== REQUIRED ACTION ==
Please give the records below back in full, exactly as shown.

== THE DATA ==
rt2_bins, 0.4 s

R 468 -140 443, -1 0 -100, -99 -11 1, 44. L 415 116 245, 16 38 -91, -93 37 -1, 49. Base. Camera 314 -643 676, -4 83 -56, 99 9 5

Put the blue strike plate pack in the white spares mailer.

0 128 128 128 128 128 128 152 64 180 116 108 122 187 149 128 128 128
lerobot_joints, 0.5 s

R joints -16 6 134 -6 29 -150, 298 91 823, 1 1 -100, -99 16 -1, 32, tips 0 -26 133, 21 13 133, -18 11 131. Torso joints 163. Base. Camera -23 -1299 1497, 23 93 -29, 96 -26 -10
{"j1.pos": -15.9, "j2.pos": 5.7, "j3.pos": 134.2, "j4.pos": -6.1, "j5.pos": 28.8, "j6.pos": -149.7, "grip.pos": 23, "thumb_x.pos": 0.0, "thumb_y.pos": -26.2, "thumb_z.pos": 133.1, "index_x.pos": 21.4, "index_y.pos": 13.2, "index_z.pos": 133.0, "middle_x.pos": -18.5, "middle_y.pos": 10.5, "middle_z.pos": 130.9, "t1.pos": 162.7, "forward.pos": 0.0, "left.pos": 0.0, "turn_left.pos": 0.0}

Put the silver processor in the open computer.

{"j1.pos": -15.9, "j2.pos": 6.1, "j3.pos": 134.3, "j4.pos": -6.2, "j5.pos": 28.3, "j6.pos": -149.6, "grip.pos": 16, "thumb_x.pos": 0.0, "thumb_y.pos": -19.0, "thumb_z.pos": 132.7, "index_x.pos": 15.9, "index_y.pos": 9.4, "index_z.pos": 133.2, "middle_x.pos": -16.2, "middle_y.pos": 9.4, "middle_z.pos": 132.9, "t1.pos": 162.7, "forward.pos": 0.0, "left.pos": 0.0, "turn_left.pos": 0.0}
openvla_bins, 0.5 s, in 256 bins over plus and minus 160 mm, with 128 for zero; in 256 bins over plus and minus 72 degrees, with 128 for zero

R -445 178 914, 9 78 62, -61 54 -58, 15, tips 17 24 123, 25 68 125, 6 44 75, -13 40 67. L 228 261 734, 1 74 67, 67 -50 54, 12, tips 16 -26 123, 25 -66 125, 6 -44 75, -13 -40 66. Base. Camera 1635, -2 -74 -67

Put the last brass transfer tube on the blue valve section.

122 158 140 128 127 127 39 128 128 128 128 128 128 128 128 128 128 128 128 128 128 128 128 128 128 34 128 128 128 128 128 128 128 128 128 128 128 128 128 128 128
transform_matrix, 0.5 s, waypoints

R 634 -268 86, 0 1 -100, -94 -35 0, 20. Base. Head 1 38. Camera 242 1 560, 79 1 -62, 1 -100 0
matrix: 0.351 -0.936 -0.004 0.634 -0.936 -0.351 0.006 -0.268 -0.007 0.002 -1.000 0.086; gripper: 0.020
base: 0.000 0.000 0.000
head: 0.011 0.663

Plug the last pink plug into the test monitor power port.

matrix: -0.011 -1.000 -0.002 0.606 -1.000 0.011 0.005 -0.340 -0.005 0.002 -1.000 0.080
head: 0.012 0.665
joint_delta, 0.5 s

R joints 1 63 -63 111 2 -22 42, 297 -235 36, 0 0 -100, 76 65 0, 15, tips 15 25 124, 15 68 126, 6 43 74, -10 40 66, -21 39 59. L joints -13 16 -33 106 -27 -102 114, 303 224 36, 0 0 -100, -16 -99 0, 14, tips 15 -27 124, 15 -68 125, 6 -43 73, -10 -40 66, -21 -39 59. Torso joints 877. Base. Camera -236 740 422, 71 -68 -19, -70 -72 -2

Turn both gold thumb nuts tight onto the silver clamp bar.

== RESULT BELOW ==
rt2_bins, 0.4 s

R 468 -140 443, -1 0 -100, -99 -11 1, 44. L 415 116 245, 16 38 -91, -93 37 -1, 49. Base. Camera 314 -643 676, -4 83 -56, 99 9 5

Put the blue strike plate pack in the white spares mailer.

0 128 128 128 128 128 128 152 64 180 116 108 122 187 149 128 128 128
lerobot_joints, 0.5 s

R joints -16 6 134 -6 29 -150, 298 91 823, 1 1 -100, -99 16 -1, 32, tips 0 -26 133, 21 13 133, -18 11 131. Torso joints 163. Base. Camera -23 -1299 1497, 23 93 -29, 96 -26 -10
{"j1.pos": -15.9, "j2.pos": 5.7, "j3.pos": 134.2, "j4.pos": -6.1, "j5.pos": 28.8, "j6.pos": -149.7, "grip.pos": 23, "thumb_x.pos": 0.0, "thumb_y.pos": -26.2, "thumb_z.pos": 133.1, "index_x.pos": 21.4, "index_y.pos": 13.2, "index_z.pos": 133.0, "middle_x.pos": -18.5, "middle_y.pos": 10.5, "middle_z.pos": 130.9, "t1.pos": 162.7, "forward.pos": 0.0, "left.pos": 0.0, "turn_left.pos": 0.0}

Put the silver processor in the open computer.

{"j1.pos": -15.9, "j2.pos": 6.1, "j3.pos": 134.3, "j4.pos": -6.2, "j5.pos": 28.3, "j6.pos": -149.6, "grip.pos": 16, "thumb_x.pos": 0.0, "thumb_y.pos": -19.0, "thumb_z.pos": 132.7, "index_x.pos": 15.9, "index_y.pos": 9.4, "index_z.pos": 133.2, "middle_x.pos": -16.2, "middle_y.pos": 9.4, "middle_z.pos": 132.9, "t1.pos": 162.7, "forward.pos": 0.0, "left.pos": 0.0, "turn_left.pos": 0.0}
openvla_bins, 0.5 s, in 256 bins over plus and minus 160 mm, with 128 for zero; in 256 bins over plus and minus 72 degrees, with 128 for zero

R -445 178 914, 9 78 62, -61 54 -58, 15, tips 17 24 123, 25 68 125, 6 44 75, -13 40 67. L 228 261 734, 1 74 67, 67 -50 54, 12, tips 16 -26 123, 25 -66 125, 6 -44 75, -13 -40 66. Base. Camera 1635, -2 -74 -67

Put the last brass transfer tube on the blue valve section.

122 158 140 128 127 127 39 128 128 128 128 128 128 128 128 128 128 128 128 128 128 128 128 128 128 34 128 128 128 128 128 128 128 128 128 128 128 128 128 128 128
transform_matrix, 0.5 s, waypoints

R 634 -268 86, 0 1 -100, -94 -35 0, 20. Base. Head 1 38. Camera 242 1 560, 79 1 -62, 1 -100 0
matrix: 0.351 -0.936 -0.004 0.634 -0.936 -0.351 0.006 -0.268 -0.007 0.002 -1.000 0.086; gripper: 0.020
base: 0.000 0.000 0.000
head: 0.011 0.663

Plug the last pink plug into the test monitor power port.

matrix: -0.011 -1.000 -0.002 0.606 -1.000 0.011 0.005 -0.340 -0.005 0.002 -1.000 0.080
head: 0.012 0.665
joint_delta, 0.5 s

R joints 1 63 -63 111 2 -22 42, 297 -235 36, 0 0 -100, 76 65 0, 15, tips 15 25 124, 15 68 126, 6 43 74, -10 40 66, -21 39 59. L joints -13 16 -33 106 -27 -102 114, 303 224 36, 0 0 -100, -16 -99 0, 14, tips 15 -27 124, 15 -68 125, 6 -43 73, -10 -40 66, -21 -39 59. Torso joints 877. Base. Camera -236 740 422, 71 -68 -19, -70 -72 -2

Turn both gold thumb nuts tight onto the silver clamp bar.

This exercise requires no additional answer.